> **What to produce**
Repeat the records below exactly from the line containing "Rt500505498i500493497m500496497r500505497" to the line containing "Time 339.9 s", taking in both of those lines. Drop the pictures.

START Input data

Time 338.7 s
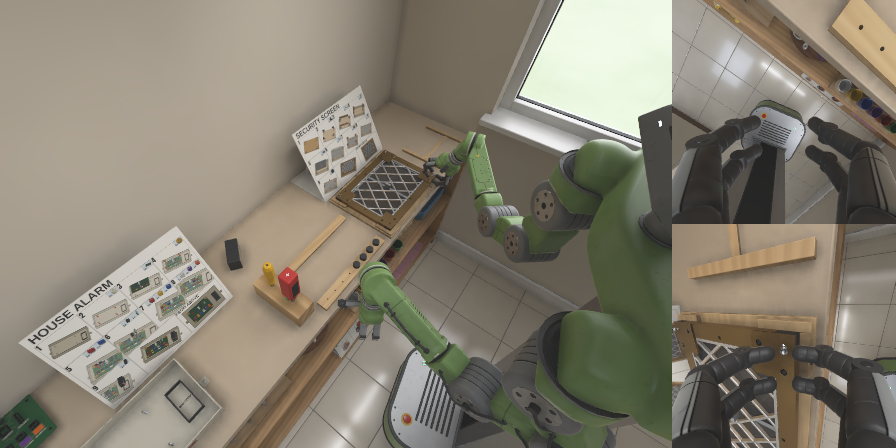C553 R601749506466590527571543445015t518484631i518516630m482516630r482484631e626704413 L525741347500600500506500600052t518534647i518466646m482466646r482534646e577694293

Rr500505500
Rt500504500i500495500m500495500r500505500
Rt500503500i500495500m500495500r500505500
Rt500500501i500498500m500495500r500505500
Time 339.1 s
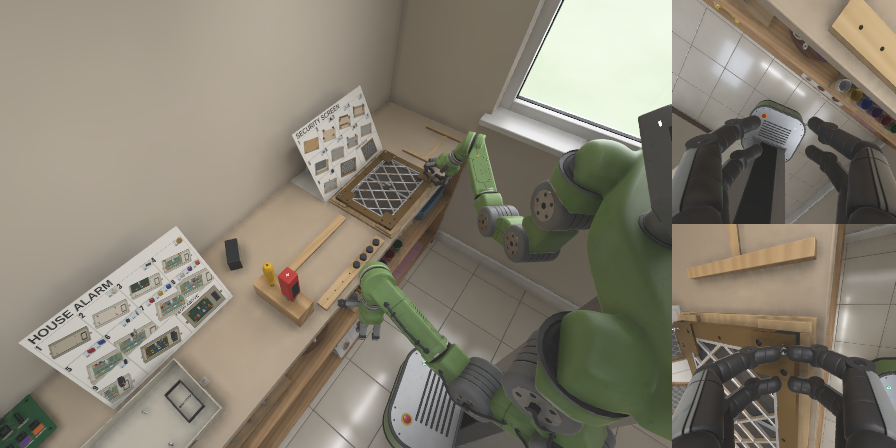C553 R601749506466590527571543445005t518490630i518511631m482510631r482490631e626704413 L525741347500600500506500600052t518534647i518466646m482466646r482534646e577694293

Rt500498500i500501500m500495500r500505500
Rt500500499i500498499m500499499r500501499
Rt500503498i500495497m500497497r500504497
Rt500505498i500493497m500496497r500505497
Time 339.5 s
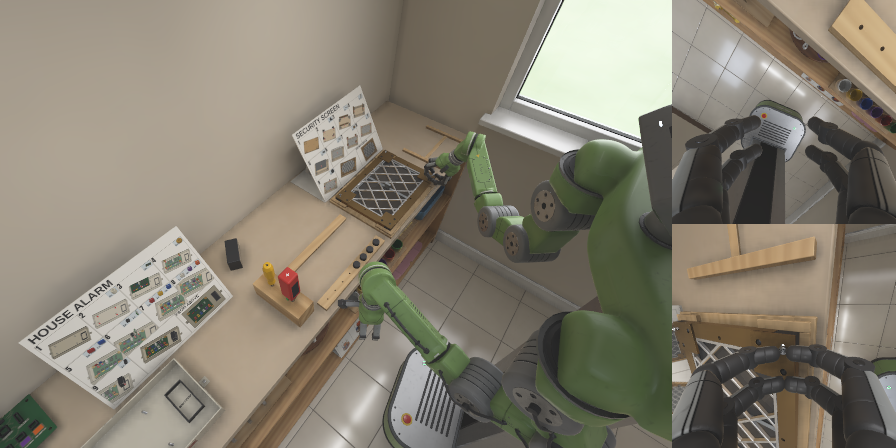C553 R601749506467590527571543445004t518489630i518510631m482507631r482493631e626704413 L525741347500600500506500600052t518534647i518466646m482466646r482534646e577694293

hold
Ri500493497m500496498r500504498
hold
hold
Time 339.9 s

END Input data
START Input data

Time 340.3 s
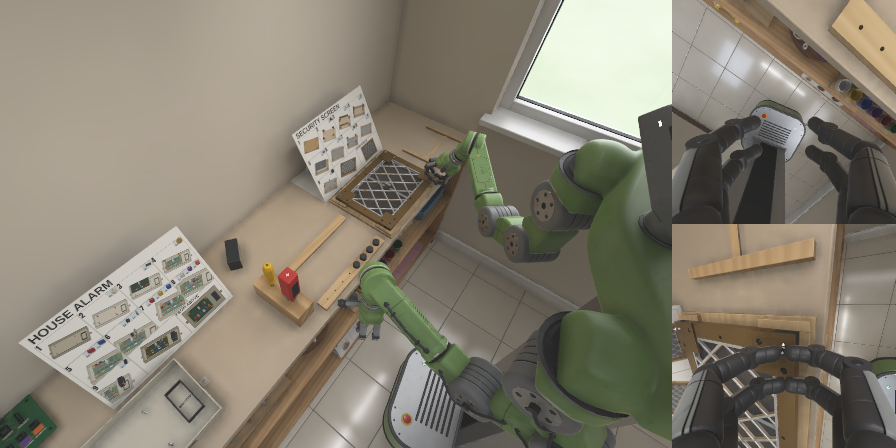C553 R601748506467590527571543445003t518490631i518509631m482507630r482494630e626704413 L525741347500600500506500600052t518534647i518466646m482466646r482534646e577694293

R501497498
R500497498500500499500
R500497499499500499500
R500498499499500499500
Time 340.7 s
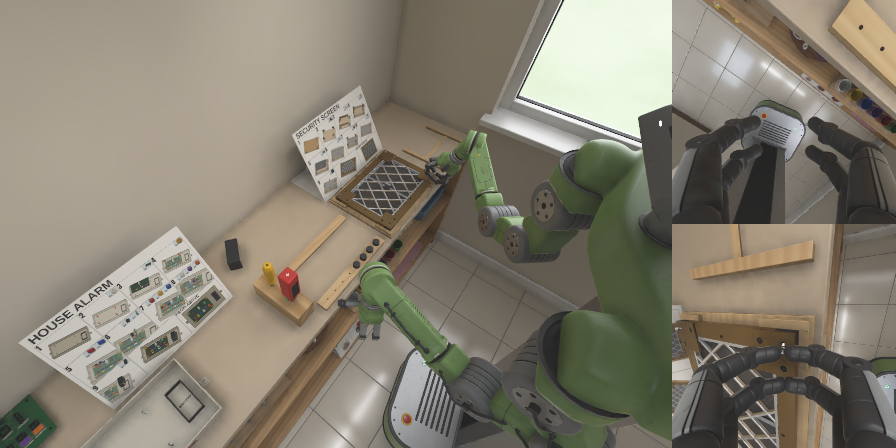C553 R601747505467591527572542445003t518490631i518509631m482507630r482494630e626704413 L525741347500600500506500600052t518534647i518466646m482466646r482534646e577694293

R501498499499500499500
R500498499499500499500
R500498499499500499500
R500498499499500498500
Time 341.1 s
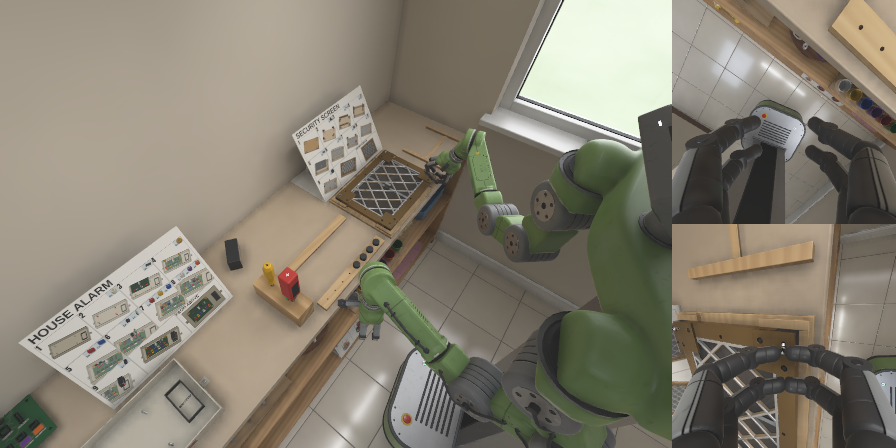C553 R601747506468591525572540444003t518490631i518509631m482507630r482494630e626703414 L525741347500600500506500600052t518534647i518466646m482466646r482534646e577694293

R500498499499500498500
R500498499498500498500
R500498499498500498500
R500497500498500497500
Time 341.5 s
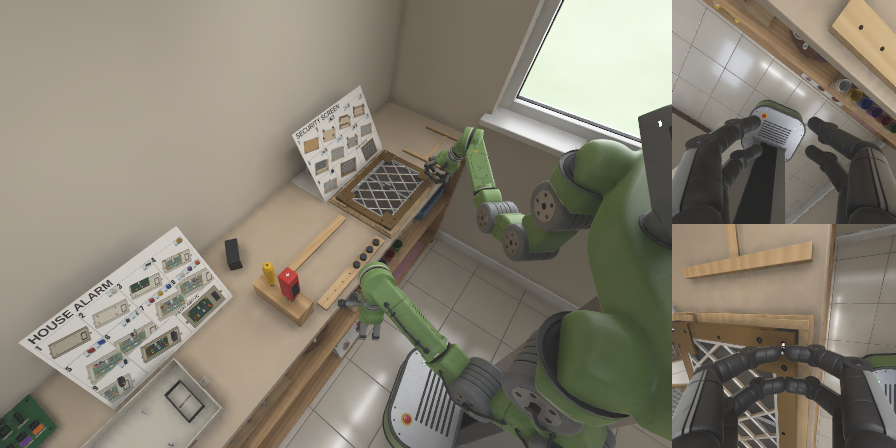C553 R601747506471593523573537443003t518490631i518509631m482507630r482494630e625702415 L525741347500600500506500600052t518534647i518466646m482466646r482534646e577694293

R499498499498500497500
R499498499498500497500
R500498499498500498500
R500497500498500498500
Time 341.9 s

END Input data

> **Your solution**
Rt500505498i500493497m500496497r500505497
Time 339.5 s
C553 R601749506467590527571543445004t518489630i518510631m482507631r482493631e626704413 L525741347500600500506500600052t518534647i518466646m482466646r482534646e577694293

hold
Ri500493497m500496498r500504498
hold
hold
Time 339.9 s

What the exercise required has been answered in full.